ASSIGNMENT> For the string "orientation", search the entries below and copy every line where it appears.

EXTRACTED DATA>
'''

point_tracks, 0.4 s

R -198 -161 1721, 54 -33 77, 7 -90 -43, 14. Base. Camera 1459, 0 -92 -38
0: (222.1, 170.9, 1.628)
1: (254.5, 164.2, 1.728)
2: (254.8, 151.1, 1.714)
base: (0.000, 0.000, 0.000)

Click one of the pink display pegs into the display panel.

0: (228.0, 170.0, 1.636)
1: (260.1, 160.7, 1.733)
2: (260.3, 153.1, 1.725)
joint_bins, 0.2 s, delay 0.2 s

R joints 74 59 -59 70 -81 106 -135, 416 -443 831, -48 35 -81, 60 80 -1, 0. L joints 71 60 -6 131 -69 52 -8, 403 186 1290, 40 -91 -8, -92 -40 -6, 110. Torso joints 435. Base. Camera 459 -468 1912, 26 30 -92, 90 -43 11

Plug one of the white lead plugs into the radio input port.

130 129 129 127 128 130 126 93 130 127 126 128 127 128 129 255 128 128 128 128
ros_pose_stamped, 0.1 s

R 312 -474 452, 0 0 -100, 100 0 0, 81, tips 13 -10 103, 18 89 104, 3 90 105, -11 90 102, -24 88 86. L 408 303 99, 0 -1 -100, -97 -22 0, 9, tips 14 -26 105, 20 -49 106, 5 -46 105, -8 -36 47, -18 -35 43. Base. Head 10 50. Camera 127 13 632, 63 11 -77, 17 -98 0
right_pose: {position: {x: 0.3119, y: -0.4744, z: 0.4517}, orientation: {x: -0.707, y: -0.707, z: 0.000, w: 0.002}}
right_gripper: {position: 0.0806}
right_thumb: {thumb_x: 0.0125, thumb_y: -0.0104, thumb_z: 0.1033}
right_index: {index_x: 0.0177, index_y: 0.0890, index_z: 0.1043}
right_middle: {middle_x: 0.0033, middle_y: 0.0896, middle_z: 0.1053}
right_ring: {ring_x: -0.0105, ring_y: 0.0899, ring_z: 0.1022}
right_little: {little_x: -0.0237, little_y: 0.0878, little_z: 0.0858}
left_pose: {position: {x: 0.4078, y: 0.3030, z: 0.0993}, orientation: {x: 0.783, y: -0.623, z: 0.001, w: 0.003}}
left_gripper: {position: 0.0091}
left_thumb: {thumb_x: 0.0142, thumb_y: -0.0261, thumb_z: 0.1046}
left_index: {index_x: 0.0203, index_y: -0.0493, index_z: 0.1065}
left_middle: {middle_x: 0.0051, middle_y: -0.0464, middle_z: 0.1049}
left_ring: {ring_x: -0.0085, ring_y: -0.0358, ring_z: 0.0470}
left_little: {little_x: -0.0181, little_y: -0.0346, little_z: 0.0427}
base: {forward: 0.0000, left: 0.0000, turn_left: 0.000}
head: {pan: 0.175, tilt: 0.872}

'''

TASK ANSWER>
right_pose: {position: {x: 0.3119, y: -0.4744, z: 0.4517}, orientation: {x: -0.707, y: -0.707, z: 0.000, w: 0.002}}
left_pose: {position: {x: 0.4078, y: 0.3030, z: 0.0993}, orientation: {x: 0.783, y: -0.623, z: 0.001, w: 0.003}}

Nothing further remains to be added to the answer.